Let’s go over hedge fund activity in other stocks – not necessarily in the same industry as Dollar General Corp. (NYSE:DG) but similarly valued. We will take a look at Manulife Financial Corporation (NYSE:MFC), FedEx Corporation (NYSE:FDX), The Kraft Heinz Company (NASDAQ:KHC), and NetEase, Inc (NASDAQ:NTES). This group of stocks’ market valuations match DG’s market valuation.
|Ticker||No of HFs with positions||Total Value of HF Positions (x1000)||Change in HF Position|
View table here if you experience formatting issues.

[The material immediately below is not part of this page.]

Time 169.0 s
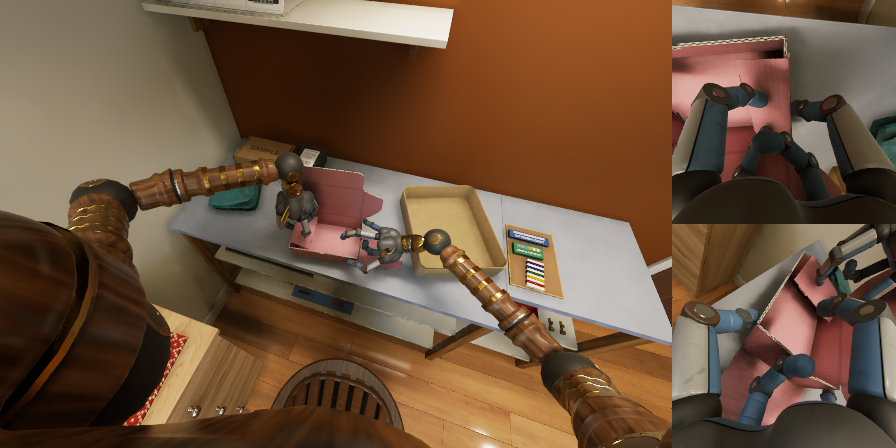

As you can see these stocks had an average of 35.5 hedge funds with bullish positions and the average amount invested in these stocks was $4083 million. That figure was $2076 million in DG’s case. FedEx Corporation (NYSE:FDX) is the most popular stock in this table. On the other hand Manulife Financial Corporation (NYSE:MFC) is the least popular one with only 19 bullish hedge fund positions. Compared to these stocks Dollar General Corp. (NYSE:DG) is more popular among hedge funds. Our calculations showed that top 20 most popular stocks among hedge funds returned 41.3% in 2019 and outperformed the S&P 500 ETF (SPY) by 10.1 percentage points. These stocks lost 12.9% in 2020 through March 9th but still managed to beat the market by 1.9 percentage points. Hedge funds were also right about betting on DG as the stock returned 2.3% so far in Q1 (through March 9th) and outperformed the market by an even larger margin. Hedge funds were clearly right about piling into this stock relative to other stocks with similar market capitalizations.